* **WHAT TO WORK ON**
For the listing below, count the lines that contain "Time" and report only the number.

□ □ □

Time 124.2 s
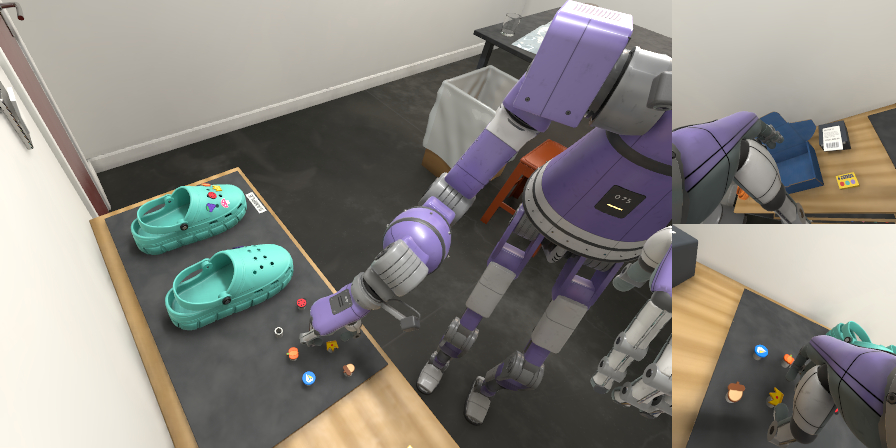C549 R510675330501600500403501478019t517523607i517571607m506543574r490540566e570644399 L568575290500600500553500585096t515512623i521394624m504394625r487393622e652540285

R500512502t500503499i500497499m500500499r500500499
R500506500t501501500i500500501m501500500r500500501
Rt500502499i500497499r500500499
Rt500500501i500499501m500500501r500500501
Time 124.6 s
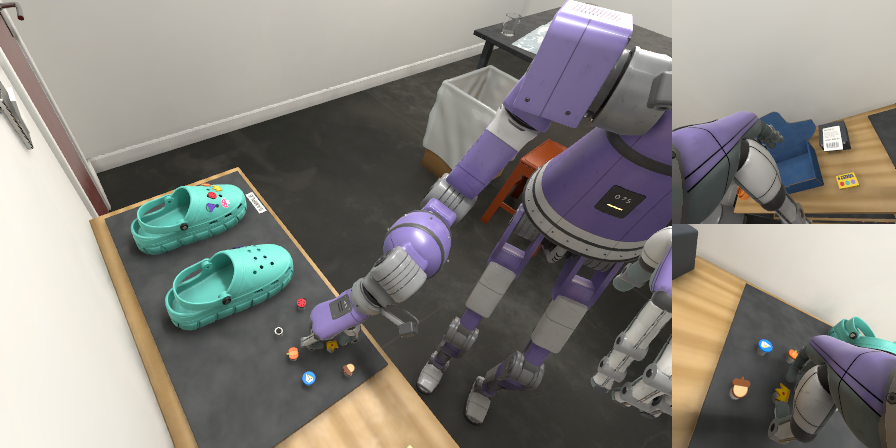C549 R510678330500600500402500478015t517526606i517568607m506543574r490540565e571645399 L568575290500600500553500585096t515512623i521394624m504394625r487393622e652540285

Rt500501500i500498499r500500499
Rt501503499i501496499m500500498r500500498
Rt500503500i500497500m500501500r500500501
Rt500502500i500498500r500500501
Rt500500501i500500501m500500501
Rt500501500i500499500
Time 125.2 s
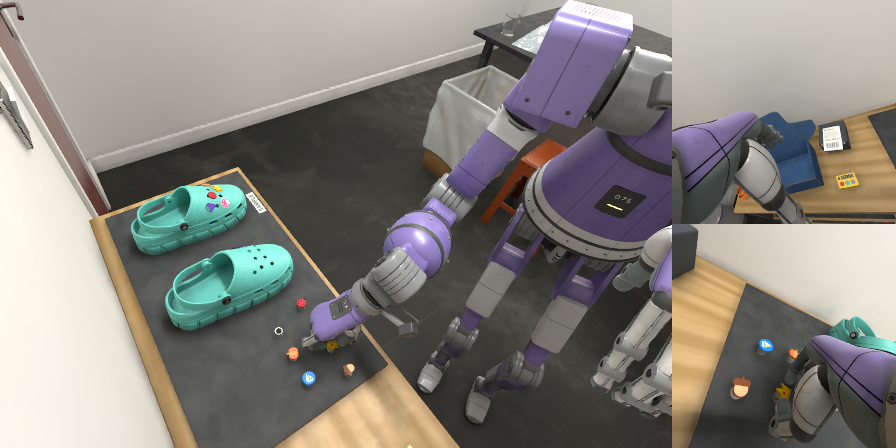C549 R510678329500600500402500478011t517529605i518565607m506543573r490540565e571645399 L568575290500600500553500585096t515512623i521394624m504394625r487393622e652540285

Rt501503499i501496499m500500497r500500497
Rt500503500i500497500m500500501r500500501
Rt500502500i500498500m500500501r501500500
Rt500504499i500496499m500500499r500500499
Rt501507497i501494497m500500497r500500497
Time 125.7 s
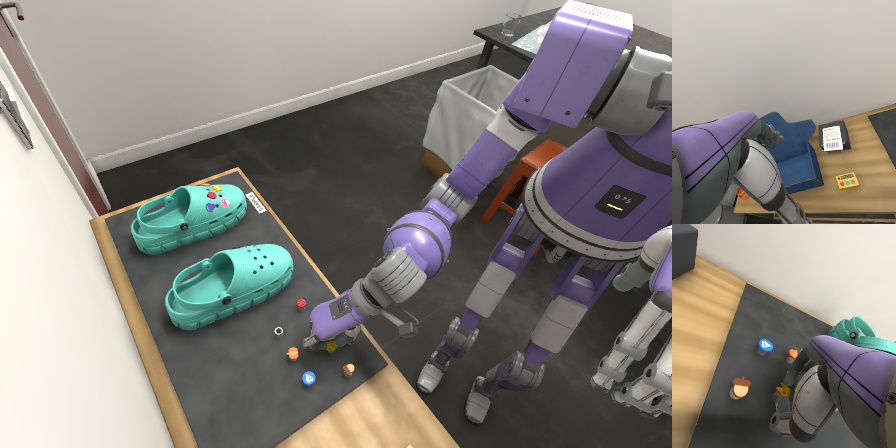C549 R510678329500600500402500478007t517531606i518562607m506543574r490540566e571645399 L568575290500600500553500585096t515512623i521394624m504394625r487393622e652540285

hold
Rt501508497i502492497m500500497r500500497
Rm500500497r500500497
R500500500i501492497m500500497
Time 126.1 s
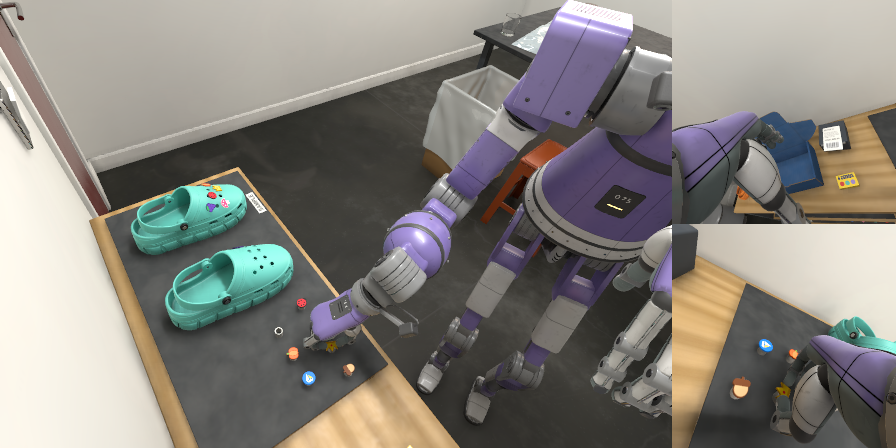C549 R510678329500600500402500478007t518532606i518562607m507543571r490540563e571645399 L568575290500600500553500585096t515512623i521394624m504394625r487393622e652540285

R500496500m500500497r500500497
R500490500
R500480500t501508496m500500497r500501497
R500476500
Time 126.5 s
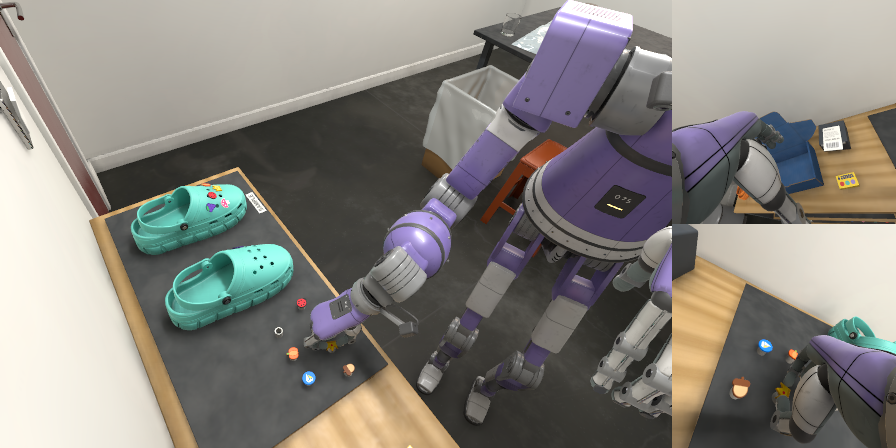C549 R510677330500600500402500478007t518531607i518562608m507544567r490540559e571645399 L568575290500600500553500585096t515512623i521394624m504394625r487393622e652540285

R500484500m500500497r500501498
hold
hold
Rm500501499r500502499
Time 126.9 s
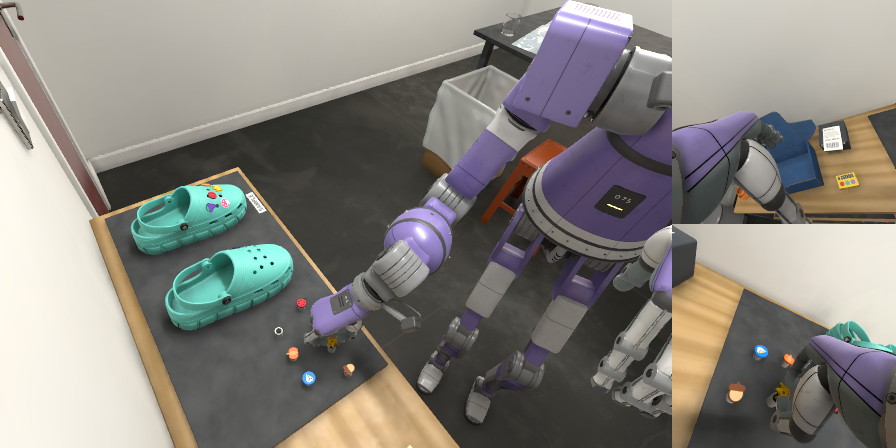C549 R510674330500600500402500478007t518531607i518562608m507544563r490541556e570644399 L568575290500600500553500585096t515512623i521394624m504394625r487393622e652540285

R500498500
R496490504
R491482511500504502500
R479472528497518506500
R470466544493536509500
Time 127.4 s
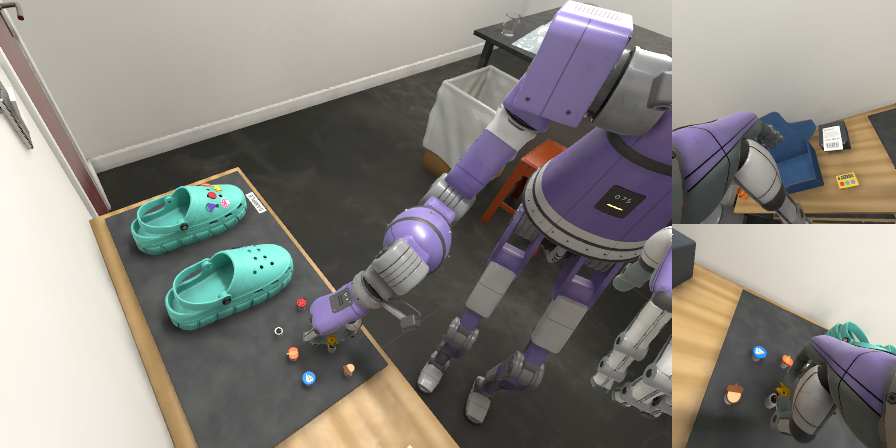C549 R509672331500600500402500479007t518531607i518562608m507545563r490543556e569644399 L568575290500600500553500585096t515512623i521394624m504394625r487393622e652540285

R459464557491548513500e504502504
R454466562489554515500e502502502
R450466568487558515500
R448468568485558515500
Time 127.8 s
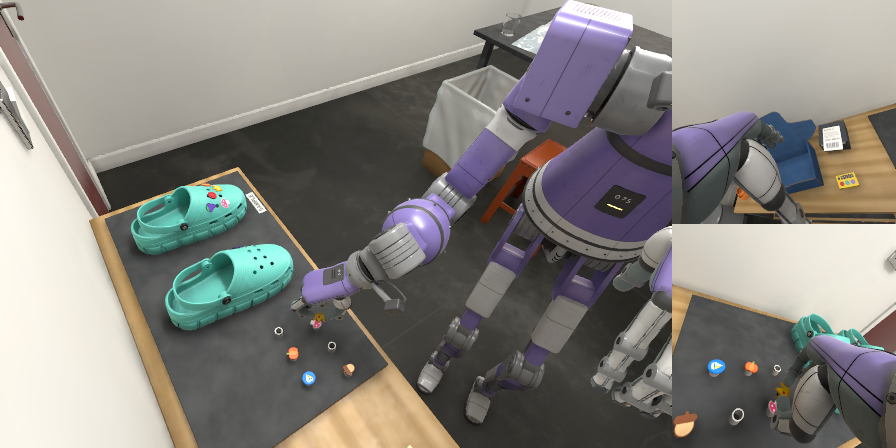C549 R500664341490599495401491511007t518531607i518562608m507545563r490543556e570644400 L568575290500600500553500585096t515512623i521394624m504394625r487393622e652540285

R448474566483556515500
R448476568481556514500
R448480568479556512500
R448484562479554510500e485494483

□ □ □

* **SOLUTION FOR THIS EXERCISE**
9